Сопронов похолодел. Обида, усталость, скопленная за бродячие месяцы, и боль, и какая-то новая, еще не изведанная жалость к жене, к брату Сельке и отцу в один миг свились в один ком и остановились в сдавленном горле. Глаза Сопронова, не подчиняясь рассудку, точили плоский, бывший когда-то купеческим сейф и почему-то то и дело перекидывались с места на место, ища чего-то. Они остановились на тяжелом медном письменном приборе, изображавшем какие-то массивные башни. Он с трудом погасил в себе позыв схватить этот прибор и изо всей силы шарахнуть им в ерохинское лицо.

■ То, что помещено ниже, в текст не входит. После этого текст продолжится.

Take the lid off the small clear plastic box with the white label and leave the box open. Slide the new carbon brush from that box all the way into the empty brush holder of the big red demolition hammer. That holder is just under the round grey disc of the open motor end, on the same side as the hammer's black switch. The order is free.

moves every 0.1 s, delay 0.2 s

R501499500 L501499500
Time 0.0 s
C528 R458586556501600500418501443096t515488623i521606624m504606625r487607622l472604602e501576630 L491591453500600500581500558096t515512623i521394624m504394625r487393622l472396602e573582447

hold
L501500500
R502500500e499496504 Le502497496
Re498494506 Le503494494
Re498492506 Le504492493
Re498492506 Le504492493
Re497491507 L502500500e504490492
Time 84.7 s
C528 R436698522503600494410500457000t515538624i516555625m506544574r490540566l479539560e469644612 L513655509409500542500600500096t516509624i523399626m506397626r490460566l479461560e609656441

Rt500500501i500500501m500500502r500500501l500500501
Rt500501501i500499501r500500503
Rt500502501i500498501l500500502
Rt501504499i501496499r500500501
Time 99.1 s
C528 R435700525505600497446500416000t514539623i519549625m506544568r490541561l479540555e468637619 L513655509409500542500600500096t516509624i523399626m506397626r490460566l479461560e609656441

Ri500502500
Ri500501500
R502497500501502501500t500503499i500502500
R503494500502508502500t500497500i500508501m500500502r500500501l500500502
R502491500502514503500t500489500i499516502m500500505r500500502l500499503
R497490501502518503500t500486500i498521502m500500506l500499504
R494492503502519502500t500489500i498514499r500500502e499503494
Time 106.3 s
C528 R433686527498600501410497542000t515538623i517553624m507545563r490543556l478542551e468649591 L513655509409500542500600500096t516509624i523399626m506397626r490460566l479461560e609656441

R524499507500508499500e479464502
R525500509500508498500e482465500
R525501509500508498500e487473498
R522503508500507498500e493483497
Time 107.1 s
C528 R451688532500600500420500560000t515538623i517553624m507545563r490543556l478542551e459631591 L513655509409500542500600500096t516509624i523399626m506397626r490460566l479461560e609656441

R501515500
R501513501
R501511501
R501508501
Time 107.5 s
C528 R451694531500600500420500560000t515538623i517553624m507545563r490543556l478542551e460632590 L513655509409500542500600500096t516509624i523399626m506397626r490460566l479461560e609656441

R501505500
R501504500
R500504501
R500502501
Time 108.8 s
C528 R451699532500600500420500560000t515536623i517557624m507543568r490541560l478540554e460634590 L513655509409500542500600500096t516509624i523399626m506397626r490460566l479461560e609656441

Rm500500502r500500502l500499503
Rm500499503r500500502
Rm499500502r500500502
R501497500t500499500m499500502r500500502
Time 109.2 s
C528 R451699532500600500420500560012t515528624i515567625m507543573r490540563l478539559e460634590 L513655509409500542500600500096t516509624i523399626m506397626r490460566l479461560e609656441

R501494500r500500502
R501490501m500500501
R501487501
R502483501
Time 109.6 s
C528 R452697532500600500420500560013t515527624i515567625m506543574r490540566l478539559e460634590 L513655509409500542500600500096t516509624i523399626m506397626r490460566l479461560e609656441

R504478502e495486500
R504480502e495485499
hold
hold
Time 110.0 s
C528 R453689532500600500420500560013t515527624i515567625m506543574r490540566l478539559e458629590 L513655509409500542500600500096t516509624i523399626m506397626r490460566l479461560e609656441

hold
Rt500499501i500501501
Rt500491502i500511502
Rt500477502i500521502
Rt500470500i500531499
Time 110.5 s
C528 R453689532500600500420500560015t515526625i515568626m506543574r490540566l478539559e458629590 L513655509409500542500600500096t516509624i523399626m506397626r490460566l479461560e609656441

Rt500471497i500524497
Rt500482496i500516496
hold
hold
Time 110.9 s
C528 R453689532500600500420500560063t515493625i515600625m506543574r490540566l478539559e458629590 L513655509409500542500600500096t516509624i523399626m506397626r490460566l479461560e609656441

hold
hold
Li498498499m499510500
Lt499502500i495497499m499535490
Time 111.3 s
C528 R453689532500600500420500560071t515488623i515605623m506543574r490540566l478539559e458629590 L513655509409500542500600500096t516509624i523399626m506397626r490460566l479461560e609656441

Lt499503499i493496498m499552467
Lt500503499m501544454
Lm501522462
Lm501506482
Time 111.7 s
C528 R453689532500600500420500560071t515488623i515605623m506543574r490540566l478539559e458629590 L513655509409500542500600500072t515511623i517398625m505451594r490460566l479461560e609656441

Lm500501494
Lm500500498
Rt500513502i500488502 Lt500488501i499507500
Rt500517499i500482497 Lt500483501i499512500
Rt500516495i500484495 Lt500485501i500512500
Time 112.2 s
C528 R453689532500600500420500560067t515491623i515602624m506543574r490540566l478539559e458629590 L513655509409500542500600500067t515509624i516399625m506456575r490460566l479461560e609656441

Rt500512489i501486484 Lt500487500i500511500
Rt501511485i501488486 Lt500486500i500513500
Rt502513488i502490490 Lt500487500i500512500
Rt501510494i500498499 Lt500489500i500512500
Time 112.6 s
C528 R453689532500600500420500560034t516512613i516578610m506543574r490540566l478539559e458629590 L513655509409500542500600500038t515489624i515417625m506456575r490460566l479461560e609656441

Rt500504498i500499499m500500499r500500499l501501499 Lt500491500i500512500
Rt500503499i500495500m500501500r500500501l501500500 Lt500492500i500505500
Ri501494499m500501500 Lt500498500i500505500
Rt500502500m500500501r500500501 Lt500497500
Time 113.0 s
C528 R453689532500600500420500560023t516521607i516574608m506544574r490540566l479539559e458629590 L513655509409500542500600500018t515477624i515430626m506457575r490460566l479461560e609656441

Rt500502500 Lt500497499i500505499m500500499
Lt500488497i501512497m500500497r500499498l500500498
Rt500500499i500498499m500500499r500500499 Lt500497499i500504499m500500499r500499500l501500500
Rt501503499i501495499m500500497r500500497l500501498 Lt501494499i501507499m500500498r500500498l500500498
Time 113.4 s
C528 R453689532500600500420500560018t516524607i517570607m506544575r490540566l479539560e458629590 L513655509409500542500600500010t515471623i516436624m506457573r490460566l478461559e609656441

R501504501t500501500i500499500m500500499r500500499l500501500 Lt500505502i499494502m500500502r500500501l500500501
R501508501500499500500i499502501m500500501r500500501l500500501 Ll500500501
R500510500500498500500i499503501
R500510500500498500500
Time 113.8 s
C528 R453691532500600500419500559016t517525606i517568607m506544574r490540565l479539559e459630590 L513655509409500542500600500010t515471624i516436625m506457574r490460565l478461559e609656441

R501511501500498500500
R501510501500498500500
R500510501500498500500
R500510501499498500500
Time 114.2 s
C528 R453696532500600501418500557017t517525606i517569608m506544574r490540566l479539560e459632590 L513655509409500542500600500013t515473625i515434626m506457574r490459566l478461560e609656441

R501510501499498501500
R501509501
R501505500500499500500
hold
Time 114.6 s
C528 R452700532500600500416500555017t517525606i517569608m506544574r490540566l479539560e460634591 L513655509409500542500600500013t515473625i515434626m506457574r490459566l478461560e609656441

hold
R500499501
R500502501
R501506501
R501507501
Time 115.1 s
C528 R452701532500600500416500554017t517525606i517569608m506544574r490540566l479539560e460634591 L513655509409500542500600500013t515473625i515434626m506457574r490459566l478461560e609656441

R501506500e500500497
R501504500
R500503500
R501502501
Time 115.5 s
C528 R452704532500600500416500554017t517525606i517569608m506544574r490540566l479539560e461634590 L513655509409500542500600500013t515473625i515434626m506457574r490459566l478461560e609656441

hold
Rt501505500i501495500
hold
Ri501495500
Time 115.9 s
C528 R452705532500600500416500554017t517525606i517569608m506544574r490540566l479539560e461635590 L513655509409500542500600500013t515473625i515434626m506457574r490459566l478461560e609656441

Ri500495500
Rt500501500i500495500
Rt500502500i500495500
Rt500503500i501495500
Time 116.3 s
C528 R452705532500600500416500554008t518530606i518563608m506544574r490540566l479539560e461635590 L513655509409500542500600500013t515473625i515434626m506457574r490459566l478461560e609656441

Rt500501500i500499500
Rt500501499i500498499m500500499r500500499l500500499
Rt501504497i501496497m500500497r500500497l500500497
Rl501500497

— Идите, товарищ Сопронов! Такие члены в партии не нужны.
Сопронов повел онемевшими плечами и, потрясенный, скрипнул зубами. Сжав кулаки, он поднялся было вперед и вдруг сразу обмяк, плечи его обвисли, и он, медленно повернувшись, пошел к дверям. В оцепенении вышел он в коридор и взял котомку. Он не помнил, как очутился на жарком укомовском дворе и как ступил на траву.
Горячие камни единственной в городе мощеной улицы, горячие железные крыши домов и нагретые солнцем прутья садовых решеток — все исходило жарою и горьким зноем, как исходила зноем задыхающаяся душа Игнатия Сопронова. Ноги в полыхающих жарой сапогах тоже горели, сопревшие вконец портянки прели вместе с кожей и мясом. Голова разламывалась от боли. В руках и ногах растекалось опустошающее бессилие. Сопронову ничего не хотелось.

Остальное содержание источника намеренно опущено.